First load your thesaurus.

from rdflib import Graph

g = Graph()
g.load('/path/to/your/thesaurus')

First, define the type URI for descriptors. If your thesaurus is structured into sub-thesauri by providing categories for the concepts of the thesaurus using, e.g., skos:Collection, you can optionally specify the type of these categories via a URI. In this case you should also specify the relation that relates concepts to categories. Furthermore you can indicate whether this relation is a specialisation relation (as opposed to a generalisation relation, which is the default). For the STW this would be

descriptor_type_uri = 'http://zbw.eu/namespaces/zbw-extensions/Descriptor'
thsys_type_uri = 'http://zbw.eu/namespaces/zbw-extensions/Thsys'
thesaurus_relation_type_uri = 'http://www.w3.org/2004/02/skos/core#broader'
is_specialisation = False

Create the predictor

from stwfsapy.predictor import StwfsapyPredictor
p = StwfsapyPredictor(
    g,
    descriptor_type_uri,
    thsys_type_uri,
    thesaurus_relation_type_uri,
    is_specialisation,
    langs={'en'},
    simple_english_plural_rules=True)

The next step assumes you have loaded your texts into a list X and your labels into a list of lists y, such that for all indices 0 <= i < len(X). The list at y[i] contains the URIs to the correct concepts for X[i]. The concepts should be given by their URI. Then you can train the classifier:

p.fit(X, y)

Afterwards you can get the predicted concepts and scores:

p.suggest_proba(['one input text', 'A completely different input text.'])

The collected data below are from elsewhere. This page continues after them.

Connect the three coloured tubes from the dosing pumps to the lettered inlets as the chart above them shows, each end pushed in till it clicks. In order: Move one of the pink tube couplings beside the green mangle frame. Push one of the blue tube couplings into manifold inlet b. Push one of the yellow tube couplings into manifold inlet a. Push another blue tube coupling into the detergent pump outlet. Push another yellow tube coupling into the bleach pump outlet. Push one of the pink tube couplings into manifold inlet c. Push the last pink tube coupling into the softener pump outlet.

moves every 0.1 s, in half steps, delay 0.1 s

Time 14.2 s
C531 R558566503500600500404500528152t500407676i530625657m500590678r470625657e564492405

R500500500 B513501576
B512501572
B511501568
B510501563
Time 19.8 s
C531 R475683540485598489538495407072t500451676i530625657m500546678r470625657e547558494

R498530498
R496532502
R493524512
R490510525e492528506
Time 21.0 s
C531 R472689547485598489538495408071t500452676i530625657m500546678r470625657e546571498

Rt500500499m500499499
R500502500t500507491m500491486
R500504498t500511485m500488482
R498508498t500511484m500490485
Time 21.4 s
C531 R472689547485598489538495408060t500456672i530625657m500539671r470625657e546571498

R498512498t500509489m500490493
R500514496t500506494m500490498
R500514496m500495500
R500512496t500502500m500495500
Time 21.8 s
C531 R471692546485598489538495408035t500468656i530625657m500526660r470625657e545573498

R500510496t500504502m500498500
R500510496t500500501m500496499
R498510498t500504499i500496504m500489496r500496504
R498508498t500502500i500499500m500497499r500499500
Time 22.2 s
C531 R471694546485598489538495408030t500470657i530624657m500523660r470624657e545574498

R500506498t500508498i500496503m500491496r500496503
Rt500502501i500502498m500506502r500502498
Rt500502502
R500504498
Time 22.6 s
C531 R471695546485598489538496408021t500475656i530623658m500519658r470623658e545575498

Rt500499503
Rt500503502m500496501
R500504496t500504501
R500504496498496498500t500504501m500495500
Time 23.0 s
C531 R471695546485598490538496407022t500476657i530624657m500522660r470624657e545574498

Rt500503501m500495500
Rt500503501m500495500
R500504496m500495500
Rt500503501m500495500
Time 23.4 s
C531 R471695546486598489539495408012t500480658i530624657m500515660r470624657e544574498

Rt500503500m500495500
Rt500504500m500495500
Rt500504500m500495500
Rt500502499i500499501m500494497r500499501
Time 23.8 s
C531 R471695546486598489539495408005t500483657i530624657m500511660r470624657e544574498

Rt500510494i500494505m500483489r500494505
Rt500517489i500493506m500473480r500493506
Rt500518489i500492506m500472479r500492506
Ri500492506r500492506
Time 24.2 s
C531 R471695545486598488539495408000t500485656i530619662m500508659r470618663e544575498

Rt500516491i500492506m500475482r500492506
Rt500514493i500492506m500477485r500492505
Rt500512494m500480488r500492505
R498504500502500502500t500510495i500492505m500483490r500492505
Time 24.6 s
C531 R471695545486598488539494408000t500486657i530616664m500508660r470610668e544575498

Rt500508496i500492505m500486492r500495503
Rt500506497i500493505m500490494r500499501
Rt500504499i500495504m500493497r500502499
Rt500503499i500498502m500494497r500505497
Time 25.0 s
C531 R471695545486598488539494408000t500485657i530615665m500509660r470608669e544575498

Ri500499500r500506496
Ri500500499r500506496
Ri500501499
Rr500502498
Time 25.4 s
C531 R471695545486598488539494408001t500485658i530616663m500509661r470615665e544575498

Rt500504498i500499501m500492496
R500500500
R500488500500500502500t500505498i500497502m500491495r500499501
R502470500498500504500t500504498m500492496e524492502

Alternatively you can get a sparse matrix of scores by calling

p.predict_proba(['one input text', 'Another input text.'])

The indices of the concepts are stored in p.concept_map_.

Options

Input Type

The StwfsapyPredictor class has an option input that allows it to handle different types of inputs in the feature argument X of transform and fit methods.

  • "content" expects string input. This is the default.
  • "file" expects python file handles.
  • "filename" expects paths to files.

Text Vectorizer

StwfsapyPredictor can optionally use TFIDF features of the input texts to score the matches found by the finite state automaton. However this uses a lot of memory. Therefore it is disabled by default.

Save Model

A trained predictor p can be stored by calling p.store('/path/to/storage/location'). Afterwards it can be loaded as follows:

from stwfsapy.predictor import StwfsapyPredictor

StwfsapyPredictor.load('/path/to/storage/location')

References

[1] Toepfer, Martin, and Christin Seifert. "Content-based quality estimation for automatic subject indexing of short texts under precision and recall constraints." International Conference on Theory and Practice of Digital Libraries. Springer, Cham, 2018.

Project details


Download files

Download the file for your platform. If you're not sure which to choose, learn more about installing packages.

Source Distribution

stwfsapy-0.3.0.tar.gz (21.4 kB view details)

Uploaded Source

Built Distribution

If you're not sure about the file name format, learn more about wheel file names.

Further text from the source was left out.